Ларин слушал ее слова как в тумане: «О чем она вообще говорит? Как такое возможно? Какой, к чертовой матери, суд? Как они успели все это провернуть за такой короткий срок?» Все эти мысли проносились в его голове со скоростью света, вспыхивали и затухали, не найдя ответа.
– Кроме того, – продолжила Комарова, – вина лежит и на нас, педагогах. Проморгали. Его поведение, будем откровенны, давно вызывало вопросы, но мы, то ли по доброте душевной, то ли желая снять с себя ответственность, старались не замечать этого, закрывали глаза на все его выходки. Дозакрывались.

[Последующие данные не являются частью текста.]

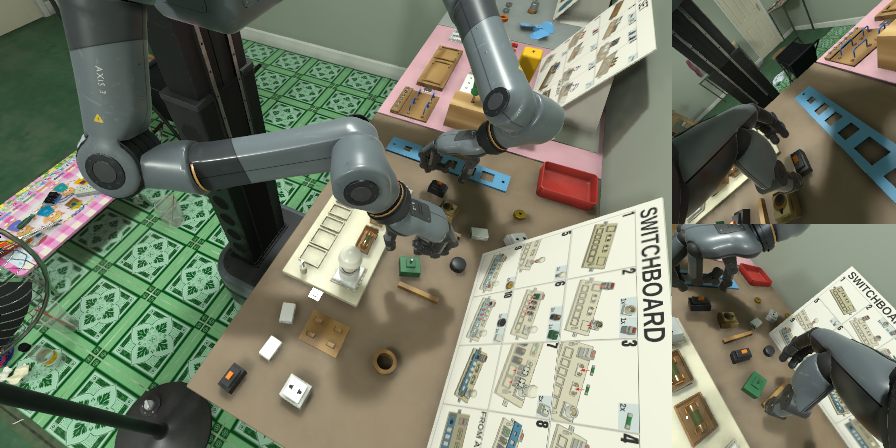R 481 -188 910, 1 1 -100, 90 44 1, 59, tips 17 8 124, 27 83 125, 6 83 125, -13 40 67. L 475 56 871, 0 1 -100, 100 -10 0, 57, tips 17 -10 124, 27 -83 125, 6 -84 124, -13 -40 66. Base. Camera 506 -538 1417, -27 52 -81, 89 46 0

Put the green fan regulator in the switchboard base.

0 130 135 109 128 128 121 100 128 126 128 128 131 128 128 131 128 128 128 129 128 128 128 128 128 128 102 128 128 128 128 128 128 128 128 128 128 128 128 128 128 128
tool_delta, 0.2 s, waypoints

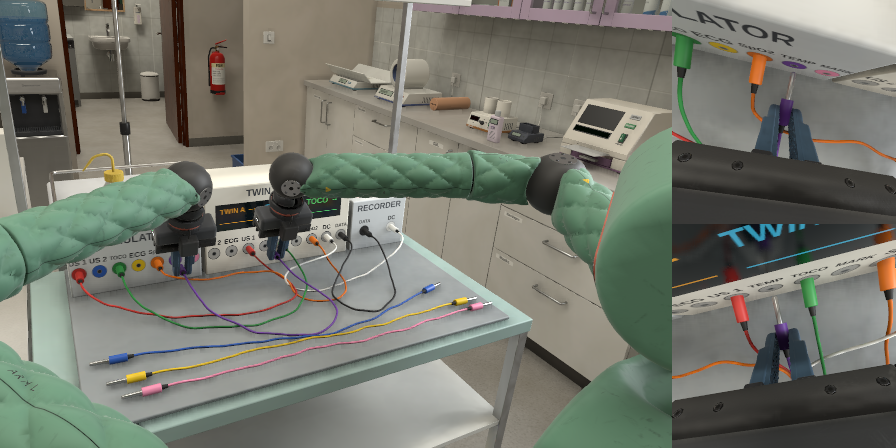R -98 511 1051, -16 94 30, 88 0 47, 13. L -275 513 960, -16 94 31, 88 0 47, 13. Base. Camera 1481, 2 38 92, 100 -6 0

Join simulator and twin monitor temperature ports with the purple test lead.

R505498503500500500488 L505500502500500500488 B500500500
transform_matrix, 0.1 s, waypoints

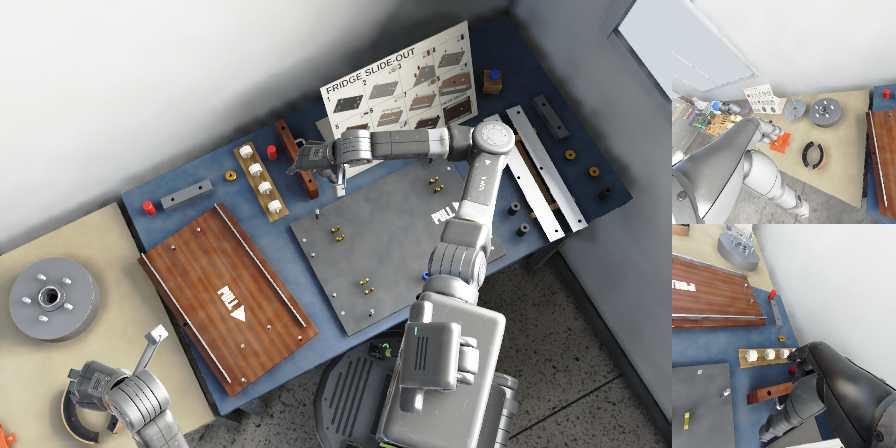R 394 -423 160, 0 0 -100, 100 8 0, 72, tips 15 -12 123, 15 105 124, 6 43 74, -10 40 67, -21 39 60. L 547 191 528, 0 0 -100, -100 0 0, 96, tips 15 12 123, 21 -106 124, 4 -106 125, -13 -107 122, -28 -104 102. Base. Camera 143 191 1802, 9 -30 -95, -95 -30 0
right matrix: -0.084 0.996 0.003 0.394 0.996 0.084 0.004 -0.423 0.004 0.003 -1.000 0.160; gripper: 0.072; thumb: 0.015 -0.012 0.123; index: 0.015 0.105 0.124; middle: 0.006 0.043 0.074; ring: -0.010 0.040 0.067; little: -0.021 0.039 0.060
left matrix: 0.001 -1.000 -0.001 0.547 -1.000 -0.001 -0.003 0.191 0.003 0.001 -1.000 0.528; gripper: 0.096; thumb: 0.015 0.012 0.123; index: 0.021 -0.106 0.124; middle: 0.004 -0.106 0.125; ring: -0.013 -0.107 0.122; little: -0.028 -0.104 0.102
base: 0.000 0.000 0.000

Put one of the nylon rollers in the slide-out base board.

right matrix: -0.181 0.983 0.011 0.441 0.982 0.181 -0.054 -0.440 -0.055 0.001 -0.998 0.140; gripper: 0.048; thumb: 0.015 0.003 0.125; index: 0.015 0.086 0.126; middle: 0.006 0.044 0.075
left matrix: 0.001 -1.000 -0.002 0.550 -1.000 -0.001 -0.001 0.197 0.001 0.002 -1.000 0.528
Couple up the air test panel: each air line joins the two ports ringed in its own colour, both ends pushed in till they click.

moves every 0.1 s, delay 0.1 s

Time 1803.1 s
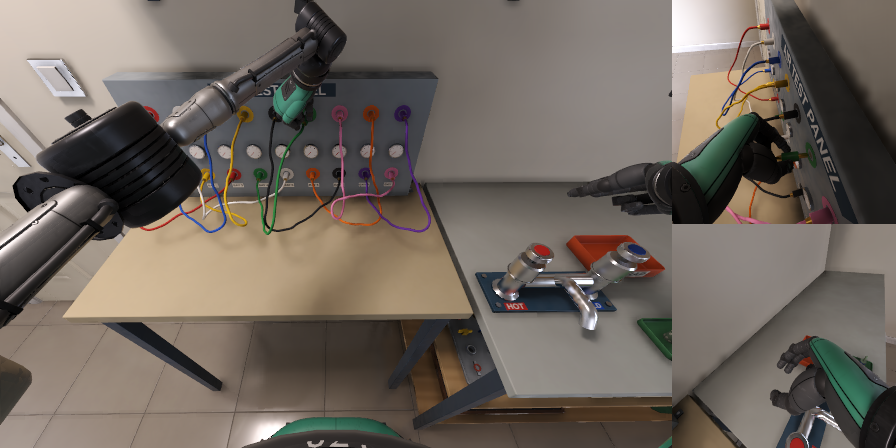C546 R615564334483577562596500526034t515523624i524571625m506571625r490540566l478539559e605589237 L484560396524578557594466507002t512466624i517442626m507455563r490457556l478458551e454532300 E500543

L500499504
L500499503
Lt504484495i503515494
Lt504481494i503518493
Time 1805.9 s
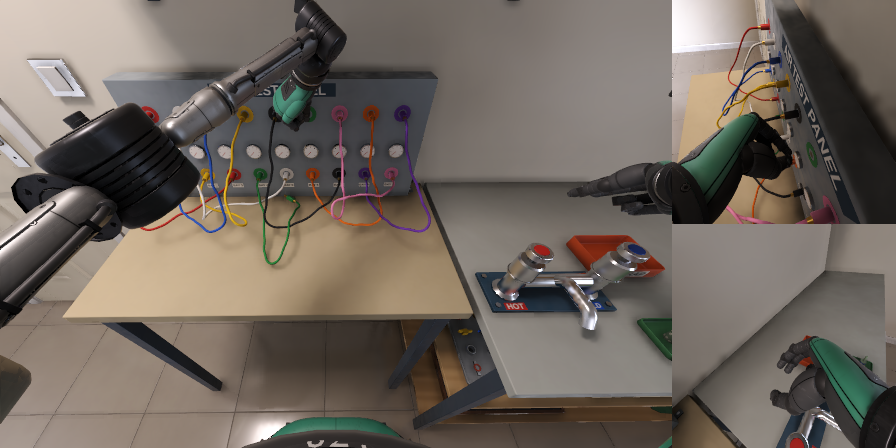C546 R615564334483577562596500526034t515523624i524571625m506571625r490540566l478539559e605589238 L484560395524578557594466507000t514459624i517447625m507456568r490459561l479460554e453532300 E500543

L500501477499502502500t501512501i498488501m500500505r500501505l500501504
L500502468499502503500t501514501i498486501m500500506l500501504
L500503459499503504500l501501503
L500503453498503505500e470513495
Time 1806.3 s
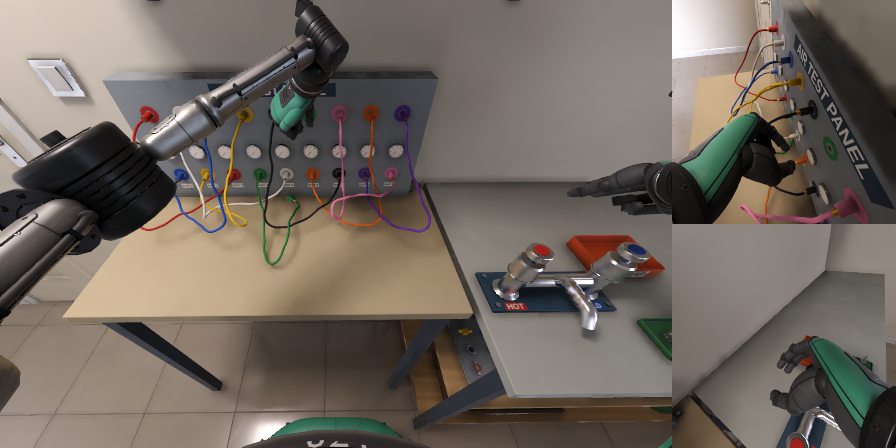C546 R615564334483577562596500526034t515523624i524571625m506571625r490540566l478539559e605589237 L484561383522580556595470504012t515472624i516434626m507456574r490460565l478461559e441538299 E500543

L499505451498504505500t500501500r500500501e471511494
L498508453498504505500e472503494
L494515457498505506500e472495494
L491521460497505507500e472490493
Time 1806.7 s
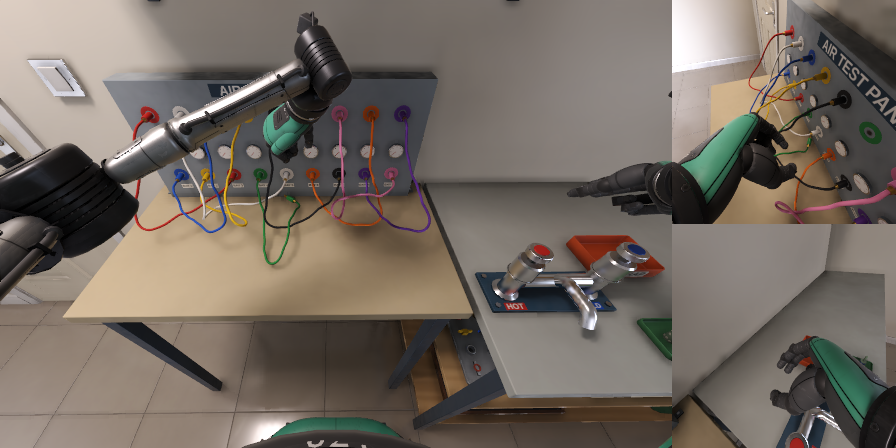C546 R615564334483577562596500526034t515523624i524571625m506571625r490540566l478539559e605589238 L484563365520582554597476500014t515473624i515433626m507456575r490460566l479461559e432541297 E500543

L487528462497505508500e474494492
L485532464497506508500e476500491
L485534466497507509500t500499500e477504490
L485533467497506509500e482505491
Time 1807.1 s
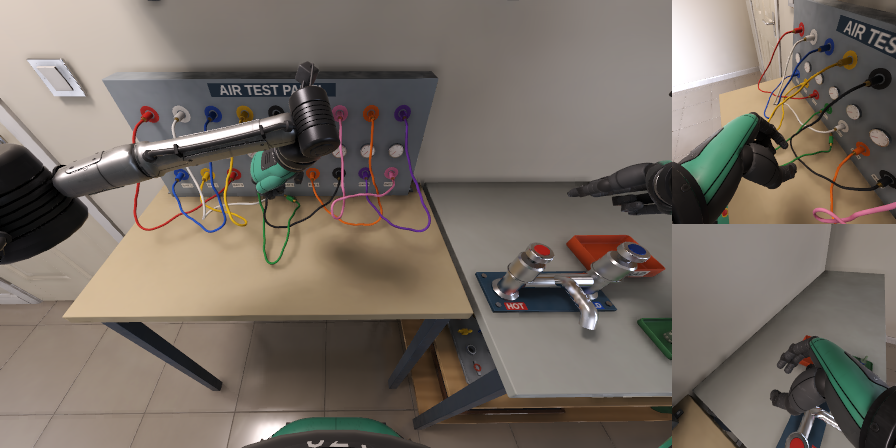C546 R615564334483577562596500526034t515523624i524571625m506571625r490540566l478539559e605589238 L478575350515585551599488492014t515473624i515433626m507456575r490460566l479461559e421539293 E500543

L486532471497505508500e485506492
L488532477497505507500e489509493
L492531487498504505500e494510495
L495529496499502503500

Ларин не мог унять внутреннюю дрожь. Не спасал даже выпитый коньяк. И волновался он не о собственной судьбе, которой грозило преследование бандитов Успенского, все же он был взрослый человек, мог постоять за себя, хотя и сомневался в своих силах, а о том, что последовало за тем криком.
ЧТО БЫЛО ПОТОМ.
– Ведь он может быть уже мертв, – сказал Ларин тихо. – И я вам этого никогда не прощу. Будьте уверены. То, что вас запугал папаша Успенский, – простительно. Вы женщина, у вас наверняка есть родственники, вы пешком возвращаетесь домой… я вас понимаю, правда. Но… если Дениса убили, вам конец. Я клянусь.